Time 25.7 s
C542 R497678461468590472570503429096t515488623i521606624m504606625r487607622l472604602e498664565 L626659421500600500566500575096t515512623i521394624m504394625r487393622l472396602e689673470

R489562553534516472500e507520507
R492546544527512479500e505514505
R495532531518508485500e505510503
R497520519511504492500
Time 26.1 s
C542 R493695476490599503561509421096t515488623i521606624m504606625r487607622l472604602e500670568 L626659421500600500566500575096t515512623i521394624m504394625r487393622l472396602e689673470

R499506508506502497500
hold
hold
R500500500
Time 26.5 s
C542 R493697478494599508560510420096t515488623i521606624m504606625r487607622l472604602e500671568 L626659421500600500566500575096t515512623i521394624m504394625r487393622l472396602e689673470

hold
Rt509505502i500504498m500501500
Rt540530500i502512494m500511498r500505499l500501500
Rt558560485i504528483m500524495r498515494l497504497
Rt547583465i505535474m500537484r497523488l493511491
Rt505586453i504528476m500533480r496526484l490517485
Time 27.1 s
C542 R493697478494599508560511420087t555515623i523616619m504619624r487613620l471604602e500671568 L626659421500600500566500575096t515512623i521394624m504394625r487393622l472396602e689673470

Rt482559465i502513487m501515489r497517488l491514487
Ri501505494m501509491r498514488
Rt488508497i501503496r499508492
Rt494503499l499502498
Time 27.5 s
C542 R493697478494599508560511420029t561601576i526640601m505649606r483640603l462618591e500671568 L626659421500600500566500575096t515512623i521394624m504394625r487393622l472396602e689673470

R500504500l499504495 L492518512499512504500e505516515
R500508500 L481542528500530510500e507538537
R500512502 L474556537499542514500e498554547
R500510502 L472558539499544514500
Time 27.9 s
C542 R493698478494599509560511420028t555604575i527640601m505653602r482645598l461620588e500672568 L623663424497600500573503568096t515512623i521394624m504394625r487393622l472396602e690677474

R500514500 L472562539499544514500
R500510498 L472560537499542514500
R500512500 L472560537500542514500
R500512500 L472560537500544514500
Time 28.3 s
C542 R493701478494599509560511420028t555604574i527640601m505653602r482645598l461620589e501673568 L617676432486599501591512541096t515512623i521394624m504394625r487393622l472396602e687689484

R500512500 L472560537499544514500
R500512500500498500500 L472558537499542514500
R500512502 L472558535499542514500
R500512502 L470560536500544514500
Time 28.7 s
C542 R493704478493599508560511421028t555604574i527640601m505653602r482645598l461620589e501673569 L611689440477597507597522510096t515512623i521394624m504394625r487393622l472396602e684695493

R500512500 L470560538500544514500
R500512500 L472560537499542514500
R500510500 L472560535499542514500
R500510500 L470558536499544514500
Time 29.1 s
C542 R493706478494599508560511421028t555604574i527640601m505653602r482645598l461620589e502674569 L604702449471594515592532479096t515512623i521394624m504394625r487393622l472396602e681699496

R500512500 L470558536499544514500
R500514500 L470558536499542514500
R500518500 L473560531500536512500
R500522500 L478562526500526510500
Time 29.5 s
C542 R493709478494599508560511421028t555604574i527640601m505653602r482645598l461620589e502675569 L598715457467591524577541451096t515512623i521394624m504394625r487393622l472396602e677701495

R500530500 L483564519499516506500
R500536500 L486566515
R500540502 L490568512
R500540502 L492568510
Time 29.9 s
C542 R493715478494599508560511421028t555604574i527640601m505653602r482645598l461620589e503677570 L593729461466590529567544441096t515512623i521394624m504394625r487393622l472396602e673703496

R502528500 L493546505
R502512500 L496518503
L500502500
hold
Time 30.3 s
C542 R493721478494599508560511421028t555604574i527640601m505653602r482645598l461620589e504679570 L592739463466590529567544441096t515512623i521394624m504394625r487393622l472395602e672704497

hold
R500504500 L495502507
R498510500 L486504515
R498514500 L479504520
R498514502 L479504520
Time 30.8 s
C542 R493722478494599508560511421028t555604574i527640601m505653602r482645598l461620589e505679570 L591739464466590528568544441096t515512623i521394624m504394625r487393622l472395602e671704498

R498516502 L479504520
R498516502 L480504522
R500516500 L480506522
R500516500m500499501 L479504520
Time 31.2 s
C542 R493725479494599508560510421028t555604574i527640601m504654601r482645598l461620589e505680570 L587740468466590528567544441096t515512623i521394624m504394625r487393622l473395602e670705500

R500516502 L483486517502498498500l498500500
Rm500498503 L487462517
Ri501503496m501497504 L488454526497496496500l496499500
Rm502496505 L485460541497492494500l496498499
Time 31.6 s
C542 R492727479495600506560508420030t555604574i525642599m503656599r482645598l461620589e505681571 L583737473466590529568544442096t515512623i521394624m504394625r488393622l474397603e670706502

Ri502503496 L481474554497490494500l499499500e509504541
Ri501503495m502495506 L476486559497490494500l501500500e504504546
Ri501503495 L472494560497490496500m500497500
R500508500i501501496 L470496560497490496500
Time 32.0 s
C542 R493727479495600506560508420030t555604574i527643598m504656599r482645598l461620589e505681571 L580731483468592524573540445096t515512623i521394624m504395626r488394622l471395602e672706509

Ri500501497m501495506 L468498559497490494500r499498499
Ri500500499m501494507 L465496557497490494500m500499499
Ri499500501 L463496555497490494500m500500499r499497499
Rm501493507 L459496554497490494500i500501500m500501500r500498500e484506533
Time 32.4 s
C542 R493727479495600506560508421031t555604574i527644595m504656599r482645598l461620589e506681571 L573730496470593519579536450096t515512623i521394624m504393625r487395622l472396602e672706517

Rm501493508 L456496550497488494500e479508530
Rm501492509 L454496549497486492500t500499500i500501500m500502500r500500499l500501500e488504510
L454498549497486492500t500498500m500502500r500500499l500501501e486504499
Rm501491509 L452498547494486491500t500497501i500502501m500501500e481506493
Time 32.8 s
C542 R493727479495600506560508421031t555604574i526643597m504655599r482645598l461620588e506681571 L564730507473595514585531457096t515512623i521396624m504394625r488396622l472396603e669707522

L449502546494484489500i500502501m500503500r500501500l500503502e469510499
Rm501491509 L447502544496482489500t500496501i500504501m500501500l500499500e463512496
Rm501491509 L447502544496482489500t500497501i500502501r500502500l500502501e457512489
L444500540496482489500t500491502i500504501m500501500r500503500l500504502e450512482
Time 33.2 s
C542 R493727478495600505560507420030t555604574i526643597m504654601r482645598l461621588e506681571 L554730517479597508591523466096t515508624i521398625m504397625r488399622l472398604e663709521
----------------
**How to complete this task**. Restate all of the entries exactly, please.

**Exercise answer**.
Time 25.7 s
C542 R497678461468590472570503429096t515488623i521606624m504606625r487607622l472604602e498664565 L626659421500600500566500575096t515512623i521394624m504394625r487393622l472396602e689673470

R489562553534516472500e507520507
R492546544527512479500e505514505
R495532531518508485500e505510503
R497520519511504492500
Time 26.1 s
C542 R493695476490599503561509421096t515488623i521606624m504606625r487607622l472604602e500670568 L626659421500600500566500575096t515512623i521394624m504394625r487393622l472396602e689673470

R499506508506502497500
hold
hold
R500500500
Time 26.5 s
C542 R493697478494599508560510420096t515488623i521606624m504606625r487607622l472604602e500671568 L626659421500600500566500575096t515512623i521394624m504394625r487393622l472396602e689673470

hold
Rt509505502i500504498m500501500
Rt540530500i502512494m500511498r500505499l500501500
Rt558560485i504528483m500524495r498515494l497504497
Rt547583465i505535474m500537484r497523488l493511491
Rt505586453i504528476m500533480r496526484l490517485
Time 27.1 s
C542 R493697478494599508560511420087t555515623i523616619m504619624r487613620l471604602e500671568 L626659421500600500566500575096t515512623i521394624m504394625r487393622l472396602e689673470

Rt482559465i502513487m501515489r497517488l491514487
Ri501505494m501509491r498514488
Rt488508497i501503496r499508492
Rt494503499l499502498
Time 27.5 s
C542 R493697478494599508560511420029t561601576i526640601m505649606r483640603l462618591e500671568 L626659421500600500566500575096t515512623i521394624m504394625r487393622l472396602e689673470

R500504500l499504495 L492518512499512504500e505516515
R500508500 L481542528500530510500e507538537
R500512502 L474556537499542514500e498554547
R500510502 L472558539499544514500
Time 27.9 s
C542 R493698478494599509560511420028t555604575i527640601m505653602r482645598l461620588e500672568 L623663424497600500573503568096t515512623i521394624m504394625r487393622l472396602e690677474

R500514500 L472562539499544514500
R500510498 L472560537499542514500
R500512500 L472560537500542514500
R500512500 L472560537500544514500
Time 28.3 s
C542 R493701478494599509560511420028t555604574i527640601m505653602r482645598l461620589e501673568 L617676432486599501591512541096t515512623i521394624m504394625r487393622l472396602e687689484

R500512500 L472560537499544514500
R500512500500498500500 L472558537499542514500
R500512502 L472558535499542514500
R500512502 L470560536500544514500
Time 28.7 s
C542 R493704478493599508560511421028t555604574i527640601m505653602r482645598l461620589e501673569 L611689440477597507597522510096t515512623i521394624m504394625r487393622l472396602e684695493

R500512500 L470560538500544514500
R500512500 L472560537499542514500
R500510500 L472560535499542514500
R500510500 L470558536499544514500
Time 29.1 s
C542 R493706478494599508560511421028t555604574i527640601m505653602r482645598l461620589e502674569 L604702449471594515592532479096t515512623i521394624m504394625r487393622l472396602e681699496

R500512500 L470558536499544514500
R500514500 L470558536499542514500
R500518500 L473560531500536512500
R500522500 L478562526500526510500
Time 29.5 s
C542 R493709478494599508560511421028t555604574i527640601m505653602r482645598l461620589e502675569 L598715457467591524577541451096t515512623i521394624m504394625r487393622l472396602e677701495

R500530500 L483564519499516506500
R500536500 L486566515
R500540502 L490568512
R500540502 L492568510
Time 29.9 s
C542 R493715478494599508560511421028t555604574i527640601m505653602r482645598l461620589e503677570 L593729461466590529567544441096t515512623i521394624m504394625r487393622l472396602e673703496

R502528500 L493546505
R502512500 L496518503
L500502500
hold
Time 30.3 s
C542 R493721478494599508560511421028t555604574i527640601m505653602r482645598l461620589e504679570 L592739463466590529567544441096t515512623i521394624m504394625r487393622l472395602e672704497

hold
R500504500 L495502507
R498510500 L486504515
R498514500 L479504520
R498514502 L479504520
Time 30.8 s
C542 R493722478494599508560511421028t555604574i527640601m505653602r482645598l461620589e505679570 L591739464466590528568544441096t515512623i521394624m504394625r487393622l472395602e671704498

R498516502 L479504520
R498516502 L480504522
R500516500 L480506522
R500516500m500499501 L479504520
Time 31.2 s
C542 R493725479494599508560510421028t555604574i527640601m504654601r482645598l461620589e505680570 L587740468466590528567544441096t515512623i521394624m504394625r487393622l473395602e670705500

R500516502 L483486517502498498500l498500500
Rm500498503 L487462517
Ri501503496m501497504 L488454526497496496500l496499500
Rm502496505 L485460541497492494500l496498499
Time 31.6 s
C542 R492727479495600506560508420030t555604574i525642599m503656599r482645598l461620589e505681571 L583737473466590529568544442096t515512623i521394624m504394625r488393622l474397603e670706502

Ri502503496 L481474554497490494500l499499500e509504541
Ri501503495m502495506 L476486559497490494500l501500500e504504546
Ri501503495 L472494560497490496500m500497500
R500508500i501501496 L470496560497490496500
Time 32.0 s
C542 R493727479495600506560508420030t555604574i527643598m504656599r482645598l461620589e505681571 L580731483468592524573540445096t515512623i521394624m504395626r488394622l471395602e672706509

Ri500501497m501495506 L468498559497490494500r499498499
Ri500500499m501494507 L465496557497490494500m500499499
Ri499500501 L463496555497490494500m500500499r499497499
Rm501493507 L459496554497490494500i500501500m500501500r500498500e484506533
Time 32.4 s
C542 R493727479495600506560508421031t555604574i527644595m504656599r482645598l461620589e506681571 L573730496470593519579536450096t515512623i521394624m504393625r487395622l472396602e672706517

Rm501493508 L456496550497488494500e479508530
Rm501492509 L454496549497486492500t500499500i500501500m500502500r500500499l500501500e488504510
L454498549497486492500t500498500m500502500r500500499l500501501e486504499
Rm501491509 L452498547494486491500t500497501i500502501m500501500e481506493
Time 32.8 s
C542 R493727479495600506560508421031t555604574i526643597m504655599r482645598l461620588e506681571 L564730507473595514585531457096t515512623i521396624m504394625r488396622l472396603e669707522

L449502546494484489500i500502501m500503500r500501500l500503502e469510499
Rm501491509 L447502544496482489500t500496501i500504501m500501500l500499500e463512496
Rm501491509 L447502544496482489500t500497501i500502501r500502500l500502501e457512489
L444500540496482489500t500491502i500504501m500501500r500503500l500504502e450512482
Time 33.2 s
C542 R493727478495600505560507420030t555604574i526643597m504654601r482645598l461621588e506681571 L554730517479597508591523466096t515508624i521398625m504397625r488399622l472398604e663709521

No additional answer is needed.